Aunque como ha explicado el politólogo libanés Ziad Majed, las raíces del ISIS son múltiples, una de las más obvias fue la marginación del poder de la comunidad árabe suní tras el derribo de Sadam Husein. Asociados con el dictador, los suníes se vieron purgados de sus cargos en la administración, señalados con el dedo y, más tarde, tras unirse a la lucha contra Al Qaeda de la mano de EE. UU., abandonados por el Gobierno del anterior primer ministro, Nuri al Maliki. Desoídas sus protestas, algunos aceptaron e incluso celebraron la llegada del ISIS frente al sectarismo que percibían de Bagdad.

“La experiencia del ISIS no ha funcionado ni siquiera entre la comunidad suní. No están contentos; por eso se muestran abiertos a una alternativa, si es que hay una”, asegura Mansour.

Ganarse su apoyo para asegurar la estabilidad de las zonas recuperadas al ISIS exige tanto mantener bajo control a las poderosas milicias chiíes, algo que el primer ministro Haider al Abadi ha conseguido de momento en Mosul, como implicar a los suníes en la gestión del Estado. Sin embargo, no está claro quiénes representan a esa comunidad y tampoco el Gobierno es capaz de hablar con una sola voz. Entretanto, está fallando lo que más podría ayudar a éste a granjearse la confianza de la población afectada, la provisión de servicios básicos.

Tres meses después de la liberación del este de Mosul, sus habitantes aún carecen de agua corriente y suministro eléctrico. El Gobierno central ni siquiera ha establecido centros de emergencia para atender las necesidades de quienes regresan, sin trabajo y sin la seguridad de encontrar sus casas en pie. Los pocos ambulatorios y escuelas que funcionan lo hacen gracias al voluntarismo de algunas ONG.

“El éxito de la campaña militar (…) para recuperar Mosul, si se gestiona mal, puede convertirse en un fracaso”, advertía a principios de este año el centro de análisis geopolítico International Crisis Group (ICG). Tras constatar que la lucha contra el ISIS no sólo ha causado una enorme destrucción sino minado la capacidad del Estado para gobernar, militarizado a la juventud y traumatizado a la sociedad iraquí, su informe mostraba su preocupación por el riesgo de que las fuerzas paramilitares, tanto chiíes como kurdas, que han ayudado a derrotar al ISIS reclamen su botín de guerra. Algunos gestos de Erbil, la capital del Kurdistán iraquí, apuntan a que sus dirigentes sólo esperan el momento oportuno para lanzar su pulso por la independencia. Como mínimo, esperan sin duda que se les recompense con el reconocimiento del territorio que reclaman como propio.

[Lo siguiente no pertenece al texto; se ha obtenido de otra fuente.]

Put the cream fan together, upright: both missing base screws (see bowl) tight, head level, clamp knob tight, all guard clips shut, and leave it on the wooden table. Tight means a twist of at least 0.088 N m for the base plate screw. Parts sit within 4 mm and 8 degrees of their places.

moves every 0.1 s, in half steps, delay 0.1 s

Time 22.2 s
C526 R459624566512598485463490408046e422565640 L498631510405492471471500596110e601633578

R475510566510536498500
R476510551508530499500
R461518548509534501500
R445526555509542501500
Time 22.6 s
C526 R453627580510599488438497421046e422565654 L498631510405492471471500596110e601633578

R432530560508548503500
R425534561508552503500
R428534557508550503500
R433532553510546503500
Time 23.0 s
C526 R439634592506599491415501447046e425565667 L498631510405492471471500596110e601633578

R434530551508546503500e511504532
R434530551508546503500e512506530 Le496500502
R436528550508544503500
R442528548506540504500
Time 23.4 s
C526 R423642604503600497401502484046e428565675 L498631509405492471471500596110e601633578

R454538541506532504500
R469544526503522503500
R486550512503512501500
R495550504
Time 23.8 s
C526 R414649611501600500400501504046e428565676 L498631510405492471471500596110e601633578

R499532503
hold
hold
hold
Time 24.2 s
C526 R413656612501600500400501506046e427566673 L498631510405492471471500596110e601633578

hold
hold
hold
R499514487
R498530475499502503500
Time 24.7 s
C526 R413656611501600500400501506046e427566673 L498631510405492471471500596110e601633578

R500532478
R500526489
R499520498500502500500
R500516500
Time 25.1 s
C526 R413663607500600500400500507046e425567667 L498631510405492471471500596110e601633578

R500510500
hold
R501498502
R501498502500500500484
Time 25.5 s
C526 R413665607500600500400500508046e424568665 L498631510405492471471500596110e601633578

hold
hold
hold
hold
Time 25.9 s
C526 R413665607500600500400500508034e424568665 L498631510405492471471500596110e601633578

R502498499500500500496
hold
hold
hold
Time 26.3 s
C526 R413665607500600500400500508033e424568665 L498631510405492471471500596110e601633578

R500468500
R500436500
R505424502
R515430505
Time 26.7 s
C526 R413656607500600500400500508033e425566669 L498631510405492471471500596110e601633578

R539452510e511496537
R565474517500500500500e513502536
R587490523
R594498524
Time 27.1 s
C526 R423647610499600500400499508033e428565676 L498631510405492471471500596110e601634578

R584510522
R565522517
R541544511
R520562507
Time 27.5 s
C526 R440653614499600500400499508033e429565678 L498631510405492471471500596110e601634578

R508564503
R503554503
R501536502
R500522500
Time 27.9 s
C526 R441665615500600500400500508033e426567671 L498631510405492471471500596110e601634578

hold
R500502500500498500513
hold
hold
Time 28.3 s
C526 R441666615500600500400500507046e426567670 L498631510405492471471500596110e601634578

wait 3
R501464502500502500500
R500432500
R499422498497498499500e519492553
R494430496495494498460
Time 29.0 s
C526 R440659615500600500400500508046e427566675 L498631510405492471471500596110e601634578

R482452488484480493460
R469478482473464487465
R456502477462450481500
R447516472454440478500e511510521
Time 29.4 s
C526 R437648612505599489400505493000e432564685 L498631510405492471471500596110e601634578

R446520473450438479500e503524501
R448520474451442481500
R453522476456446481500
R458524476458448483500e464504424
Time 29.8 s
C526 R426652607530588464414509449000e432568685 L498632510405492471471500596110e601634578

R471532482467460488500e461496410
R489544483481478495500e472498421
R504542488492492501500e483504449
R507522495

Además, Irán y Turquía han visto en el caos iraquí una oportunidad para aumentar su influencia a través del apoyo a milicias afines. Con el dinero y las armas de sus padrinos, esos grupos tienen menos incentivos para hacer concesiones en una eventual mesa de negociación.

Mientras, el final del protoestado del ISIS en Irak y Siria, el pomposamente llamado Califato, no supone el final de esa organización y de su ideología. Su metamorfosis en una banda insurgente-mafiosa ya se ha empezado a sentir en otras zonas de Irak donde ahora lanza cada vez más ataques. “La victoria [militar] no significa nada si el ISIS sigue siendo capaz de montar atentados”, admite Mansour. Tampoco significa el final del yihadismo, la amenaza externa que representa la cosmogonía del grupo. Al contrario, aumenta el riesgo para Europa y Oriente Próximo.